Even so, the list of people backing the company suggests that the semiconductor industry is paying close attention. Intel Chief Executive Lip-Bu Tan participated in the round and is joining Cognichip’s board, alongside Seligman Ventures Managing Partner Umesh Padval. Tan’s involvement is particularly notable. He is one of the most respected figures in the chip industry, with decades of influence in design software, semiconductor investing and corporate leadership. His decision to back Cognichip signals that at least some senior industry leaders believe the existing model for chip design is reaching its limits.
That belief is not hard to understand. The economics of chipmaking have become more punishing as Moore’s Law has slowed and the cost of advanced manufacturing has climbed. Only a small number of companies can afford to build the most advanced processors. If AI tools can reduce the time and labor required to design complex chips, they could lower barriers for a broader set of hardware developers. In theory, that would not only help elite chip companies move faster but also allow more startups and industrial players to experiment with custom silicon.
The implications stretch beyond Silicon Valley. Governments in the United States, Europe and Asia have all treated semiconductors as strategic infrastructure, pouring money into manufacturing capacity and supply-chain resilience. But design remains just as critical as fabrication. Owning fabs is one part of technological power; being able to create novel, optimized chips efficiently is another. A meaningful improvement in design productivity could reshape competitive dynamics across AI, cloud computing, consumer electronics and defense.
Still, caution is warranted. The semiconductor sector has a long history of grand claims about automation. Electronic design automation software has already transformed the industry over several decades, enabling levels of complexity that would have once been impossible. The question is whether AI represents the next layer of genuine productivity or simply another tool that will help at the margins while human expertise continues to do the essential work.

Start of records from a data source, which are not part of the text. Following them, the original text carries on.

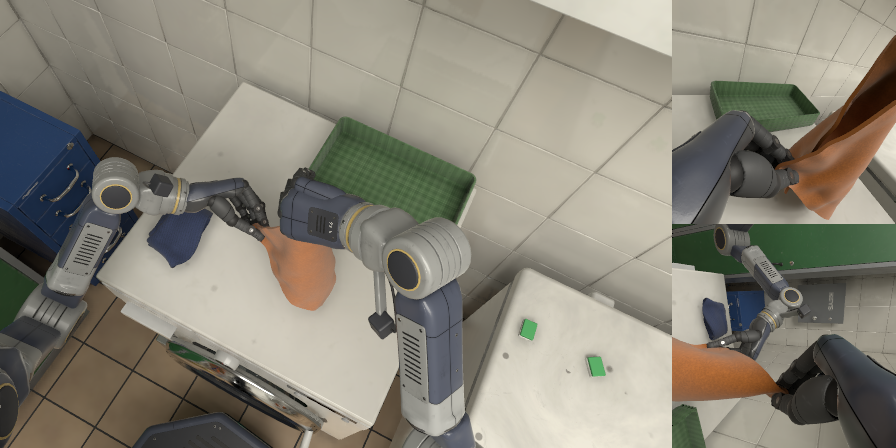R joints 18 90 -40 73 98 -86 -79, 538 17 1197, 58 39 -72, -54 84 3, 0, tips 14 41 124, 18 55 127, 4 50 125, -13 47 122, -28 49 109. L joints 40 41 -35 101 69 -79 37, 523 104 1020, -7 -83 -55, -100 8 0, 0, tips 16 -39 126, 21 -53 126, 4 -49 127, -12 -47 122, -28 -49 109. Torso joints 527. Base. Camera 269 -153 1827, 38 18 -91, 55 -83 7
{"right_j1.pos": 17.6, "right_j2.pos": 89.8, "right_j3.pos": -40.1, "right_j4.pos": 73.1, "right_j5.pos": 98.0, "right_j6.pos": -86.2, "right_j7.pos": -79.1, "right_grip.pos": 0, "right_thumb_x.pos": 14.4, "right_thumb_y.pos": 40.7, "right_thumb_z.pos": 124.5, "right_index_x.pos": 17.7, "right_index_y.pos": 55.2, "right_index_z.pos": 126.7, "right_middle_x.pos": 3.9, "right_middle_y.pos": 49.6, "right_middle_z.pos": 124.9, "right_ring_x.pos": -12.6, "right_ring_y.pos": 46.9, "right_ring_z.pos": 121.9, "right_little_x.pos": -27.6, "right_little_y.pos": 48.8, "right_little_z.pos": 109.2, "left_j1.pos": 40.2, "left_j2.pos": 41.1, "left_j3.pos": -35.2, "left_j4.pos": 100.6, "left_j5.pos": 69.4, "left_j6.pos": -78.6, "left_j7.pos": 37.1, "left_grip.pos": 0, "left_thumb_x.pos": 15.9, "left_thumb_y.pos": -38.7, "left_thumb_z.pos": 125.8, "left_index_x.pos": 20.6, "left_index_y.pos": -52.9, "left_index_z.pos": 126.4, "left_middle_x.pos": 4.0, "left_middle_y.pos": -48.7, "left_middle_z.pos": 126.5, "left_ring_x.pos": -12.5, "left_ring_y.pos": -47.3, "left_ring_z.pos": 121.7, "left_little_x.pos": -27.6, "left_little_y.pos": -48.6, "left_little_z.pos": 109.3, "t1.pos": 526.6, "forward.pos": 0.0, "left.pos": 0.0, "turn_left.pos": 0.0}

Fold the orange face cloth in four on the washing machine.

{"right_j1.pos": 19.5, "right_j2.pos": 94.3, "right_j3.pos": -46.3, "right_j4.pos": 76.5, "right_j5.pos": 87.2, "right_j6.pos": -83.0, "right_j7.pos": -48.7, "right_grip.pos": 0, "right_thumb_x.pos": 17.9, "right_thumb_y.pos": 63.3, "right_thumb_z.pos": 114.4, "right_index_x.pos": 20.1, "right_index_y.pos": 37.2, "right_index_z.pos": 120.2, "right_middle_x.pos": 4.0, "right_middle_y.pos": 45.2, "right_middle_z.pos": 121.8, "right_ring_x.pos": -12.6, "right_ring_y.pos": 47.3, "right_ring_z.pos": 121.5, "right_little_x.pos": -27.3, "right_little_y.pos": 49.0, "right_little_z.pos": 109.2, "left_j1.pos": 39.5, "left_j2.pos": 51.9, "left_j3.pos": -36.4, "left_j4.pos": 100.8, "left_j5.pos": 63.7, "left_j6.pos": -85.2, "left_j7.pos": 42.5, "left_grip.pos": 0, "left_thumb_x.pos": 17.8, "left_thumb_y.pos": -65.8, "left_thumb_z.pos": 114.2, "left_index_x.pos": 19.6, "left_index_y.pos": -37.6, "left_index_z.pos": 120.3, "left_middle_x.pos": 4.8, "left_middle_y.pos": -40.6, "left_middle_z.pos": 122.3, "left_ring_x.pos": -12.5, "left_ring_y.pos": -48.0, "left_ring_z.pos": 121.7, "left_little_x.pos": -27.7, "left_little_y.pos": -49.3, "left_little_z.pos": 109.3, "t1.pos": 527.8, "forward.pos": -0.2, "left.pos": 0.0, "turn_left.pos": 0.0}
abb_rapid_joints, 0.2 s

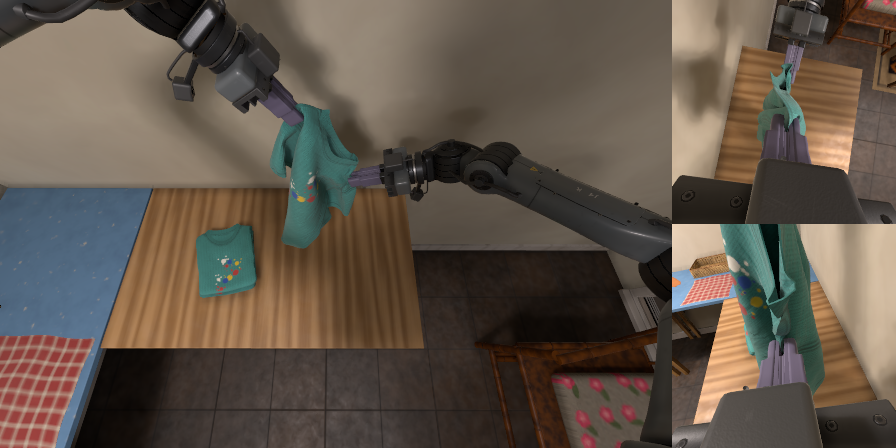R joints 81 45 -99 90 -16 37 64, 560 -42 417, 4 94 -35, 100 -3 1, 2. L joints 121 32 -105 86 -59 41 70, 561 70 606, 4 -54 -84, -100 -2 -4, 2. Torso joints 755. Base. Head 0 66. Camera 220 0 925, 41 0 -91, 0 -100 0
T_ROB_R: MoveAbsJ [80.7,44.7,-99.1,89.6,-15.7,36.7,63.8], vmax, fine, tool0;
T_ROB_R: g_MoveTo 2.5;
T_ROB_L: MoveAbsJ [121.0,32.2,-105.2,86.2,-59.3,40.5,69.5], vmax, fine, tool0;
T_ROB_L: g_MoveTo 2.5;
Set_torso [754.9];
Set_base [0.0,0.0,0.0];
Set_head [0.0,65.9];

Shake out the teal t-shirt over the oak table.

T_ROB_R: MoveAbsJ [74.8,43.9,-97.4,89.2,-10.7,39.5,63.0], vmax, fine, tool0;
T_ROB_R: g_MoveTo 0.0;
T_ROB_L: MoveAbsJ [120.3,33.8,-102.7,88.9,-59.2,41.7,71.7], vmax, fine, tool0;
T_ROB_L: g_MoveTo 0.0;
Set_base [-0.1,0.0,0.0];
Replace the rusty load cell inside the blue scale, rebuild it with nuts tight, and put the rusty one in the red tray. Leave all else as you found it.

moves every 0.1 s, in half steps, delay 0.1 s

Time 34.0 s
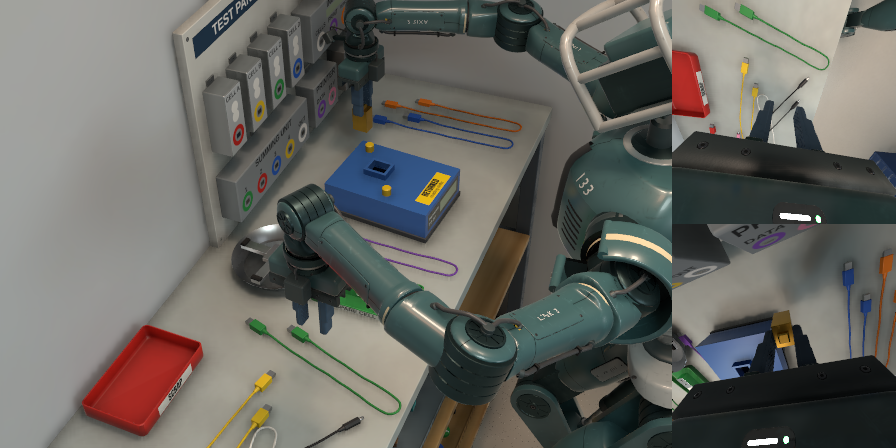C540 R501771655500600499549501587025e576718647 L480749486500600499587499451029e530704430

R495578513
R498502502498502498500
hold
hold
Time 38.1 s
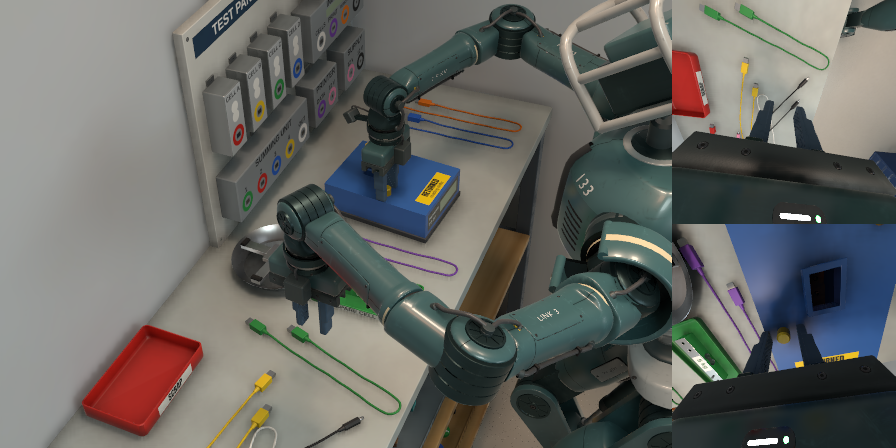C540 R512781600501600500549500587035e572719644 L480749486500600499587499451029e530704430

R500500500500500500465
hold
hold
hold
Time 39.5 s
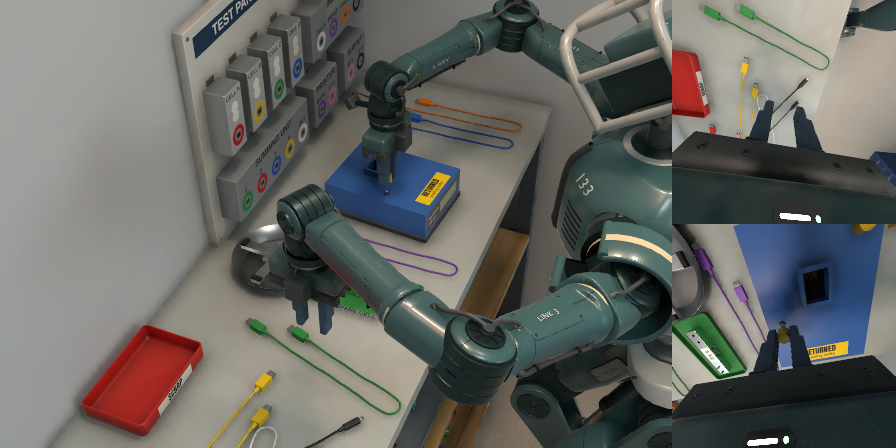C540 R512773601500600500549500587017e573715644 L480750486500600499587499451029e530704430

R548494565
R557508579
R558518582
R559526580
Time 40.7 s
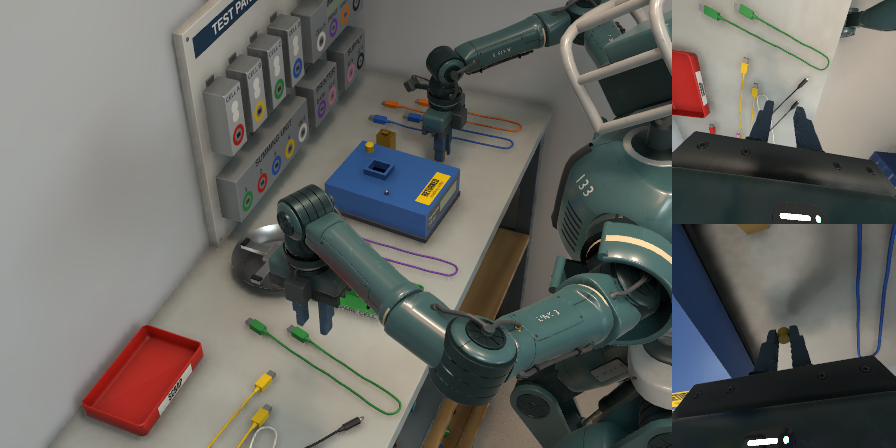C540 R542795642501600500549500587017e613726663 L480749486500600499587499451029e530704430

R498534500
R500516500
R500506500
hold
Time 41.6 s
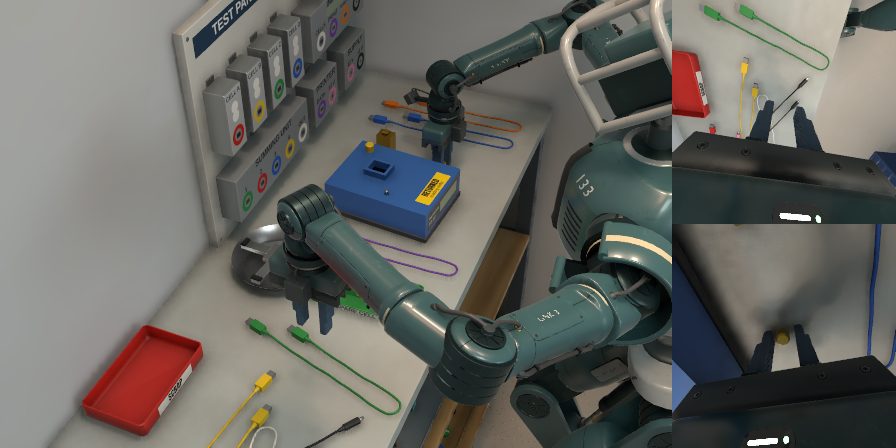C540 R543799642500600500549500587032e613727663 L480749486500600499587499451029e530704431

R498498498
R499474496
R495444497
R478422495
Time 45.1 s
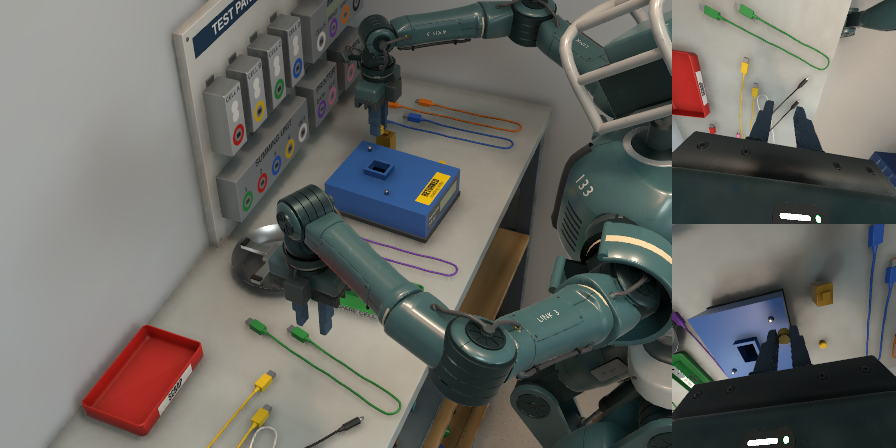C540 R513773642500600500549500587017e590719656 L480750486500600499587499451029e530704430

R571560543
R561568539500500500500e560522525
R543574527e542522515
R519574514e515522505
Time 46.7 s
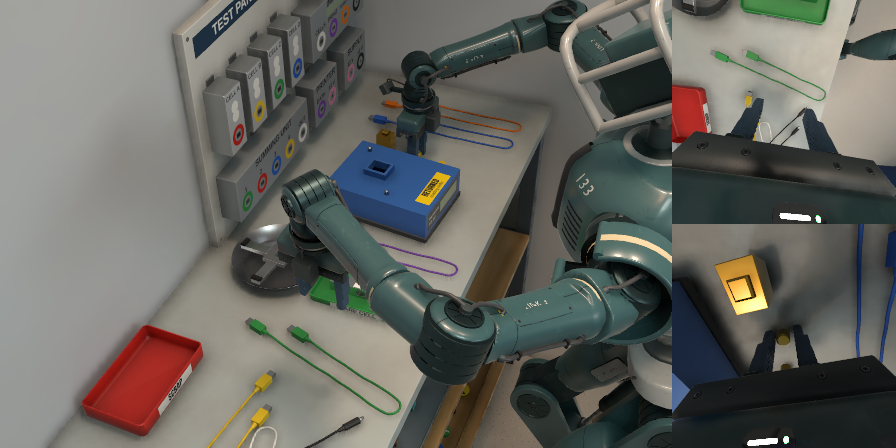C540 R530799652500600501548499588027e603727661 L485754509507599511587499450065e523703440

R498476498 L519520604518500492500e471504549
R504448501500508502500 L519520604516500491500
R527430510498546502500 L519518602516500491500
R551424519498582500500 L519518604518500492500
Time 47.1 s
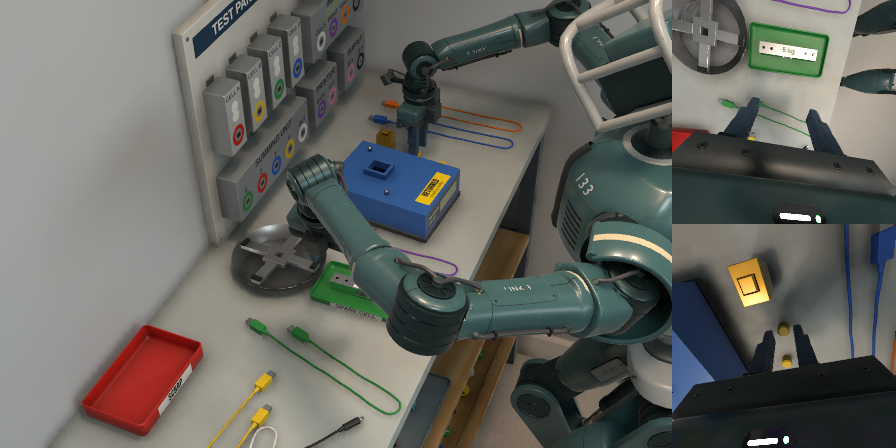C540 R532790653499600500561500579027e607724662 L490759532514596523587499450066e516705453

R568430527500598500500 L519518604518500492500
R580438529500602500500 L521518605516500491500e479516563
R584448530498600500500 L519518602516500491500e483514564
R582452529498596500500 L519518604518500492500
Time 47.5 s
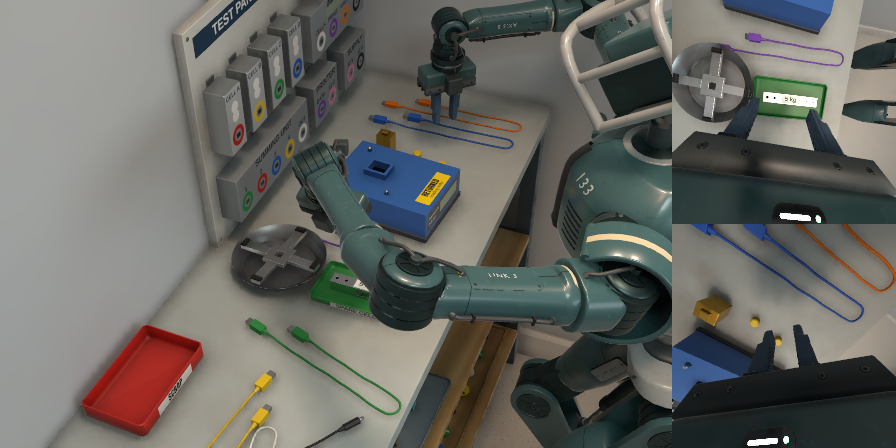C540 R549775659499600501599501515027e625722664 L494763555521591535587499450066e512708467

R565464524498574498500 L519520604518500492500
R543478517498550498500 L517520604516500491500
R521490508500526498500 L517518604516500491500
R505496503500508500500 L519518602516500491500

The most likely near-term outcome may be somewhere in between. Rather than replacing chip engineers, AI systems may first act as specialized collaborators — accelerating simulation, surfacing design options, flagging likely issues and helping teams move more quickly through well-defined bottlenecks. In that scenario, the role of the engineer becomes even more central, not less. Human judgment would still determine architecture, trade-offs and sign-off, while AI compresses the cycle between idea and decision.
That may be enough to make Cognichip significant even if its most ambitious vision takes years to realize.
The startup’s rise captures a broader transition in the AI economy. For much of the recent boom, chips were discussed mainly as the scarce infrastructure on which AI depends. Nvidia’s dominance, the scramble for data-center capacity and the search for alternatives all reflected a world in which AI demand was reshaping the semiconductor business from the outside. Cognichip represents the reverse flow of influence: AI moving inward, into the engineering process that creates the very hardware sustaining the boom.
Whether that effort succeeds will depend on evidence, not enthusiasm. Cognichip will need to show that its software can survive the unforgiving standards of semiconductor development, where mistakes are expensive and hype is cheap. But the company’s new funding suggests investors believe the potential reward is large enough to justify the risk.
If they are right, one of the most important uses of artificial intelligence may turn out not to be what happens after a chip is made, but what happens long before it reaches the factory floor.